The value of any investment, and any income from it, can rise and fall with movements in stockmarkets, currencies and interest rates. These can move irrationally and can be affected unpredictably by diverse factors, including political and economic events. This could mean that you won’t get back the amount you originally invested.

The fund’s past performance should not be considered a guide to future returns.

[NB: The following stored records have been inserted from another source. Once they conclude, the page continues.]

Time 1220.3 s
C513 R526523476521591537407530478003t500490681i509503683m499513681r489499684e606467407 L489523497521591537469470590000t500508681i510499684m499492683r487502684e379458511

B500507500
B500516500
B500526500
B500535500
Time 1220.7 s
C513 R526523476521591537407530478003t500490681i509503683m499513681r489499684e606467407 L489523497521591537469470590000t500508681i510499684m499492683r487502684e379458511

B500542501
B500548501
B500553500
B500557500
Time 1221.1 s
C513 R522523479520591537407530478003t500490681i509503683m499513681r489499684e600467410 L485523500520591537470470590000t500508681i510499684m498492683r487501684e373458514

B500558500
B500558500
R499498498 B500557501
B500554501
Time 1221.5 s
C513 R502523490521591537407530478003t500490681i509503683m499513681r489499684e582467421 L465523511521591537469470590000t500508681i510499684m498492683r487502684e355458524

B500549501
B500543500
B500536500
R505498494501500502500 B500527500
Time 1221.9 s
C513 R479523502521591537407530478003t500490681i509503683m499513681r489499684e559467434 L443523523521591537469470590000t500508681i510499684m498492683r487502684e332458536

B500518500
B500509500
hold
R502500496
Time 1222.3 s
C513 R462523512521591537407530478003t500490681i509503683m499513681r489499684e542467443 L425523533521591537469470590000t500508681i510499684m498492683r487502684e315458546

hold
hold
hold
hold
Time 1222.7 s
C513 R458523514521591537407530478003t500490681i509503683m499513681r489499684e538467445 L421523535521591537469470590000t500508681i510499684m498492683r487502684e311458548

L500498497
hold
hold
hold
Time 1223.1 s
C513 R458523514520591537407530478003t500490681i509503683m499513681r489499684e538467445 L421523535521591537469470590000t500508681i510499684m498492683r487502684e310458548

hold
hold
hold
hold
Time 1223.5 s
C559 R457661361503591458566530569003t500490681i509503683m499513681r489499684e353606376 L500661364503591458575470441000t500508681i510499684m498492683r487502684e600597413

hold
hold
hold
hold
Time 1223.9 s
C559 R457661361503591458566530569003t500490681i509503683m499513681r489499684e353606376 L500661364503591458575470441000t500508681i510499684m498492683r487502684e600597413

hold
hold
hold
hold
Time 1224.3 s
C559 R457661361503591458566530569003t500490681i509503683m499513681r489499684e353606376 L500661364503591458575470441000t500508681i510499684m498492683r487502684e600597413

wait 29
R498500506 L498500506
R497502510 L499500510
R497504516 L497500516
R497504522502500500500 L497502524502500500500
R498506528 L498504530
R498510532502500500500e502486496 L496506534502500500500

The fund will use derivatives (financial instruments whose value is linked to the expected price movements of an underlying asset) for investment purposes, including taking long and short positions, and may use borrowing from time to time. It may also invest in derivatives to protect the value of the fund, reduce costs and/or generate additional income. Investing in derivatives also carries risks, however. In the case of a ‘short’ position, for example, where the fund aims to profit from falling prices, if the price of the underlying asset rises in value, the fund will lose money.

The fund may hold large cash deposits with the aim of protecting the value of the fund. This can mean that, when markets are rising, the return on your investment will be less than if it were fully invested in other types of asset.

The costs and benefits of currency hedging transactions will apply to hedged shares.

Artemis Fund Managers Limited is entitled to a performance fee calculated as 20% of any outperformance of the share class against the greater of the LIBOR 3 month index (in the relevant currency) or zero.

The performance fee is accrued daily but only charged at the end of the fund's financial year if conditions are met. Any underperformance will be carried forward into the next financial year and must be recovered before any performance fee can be paid.

The additional expenses of the fund are currently capped at 0.25%. This has the effect of capping the ongoing charge for the class I shares issued by the fund at 1%. Artemis reserves the right to remove the cap without notice.

The historic yield reflects distribution payments declared by the fund over the previous year as a percentage of its mid-market unit/share price. It does not include any preliminary charge. Investors may be subject to tax on the distribution payments that they receive.

Any research and analysis in this communication has been obtained by Artemis for its own use. Although this communication is based on sources of information that Artemis believes to be reliable, no guarantee is given as to its accuracy or completeness.

Any forward-looking statements are based on Artemis’ current expectations and projections and are subject to change without notice.

Issued by Artemis Fund Managers Ltd which is authorised and regulated by the Financial Conduct Authority.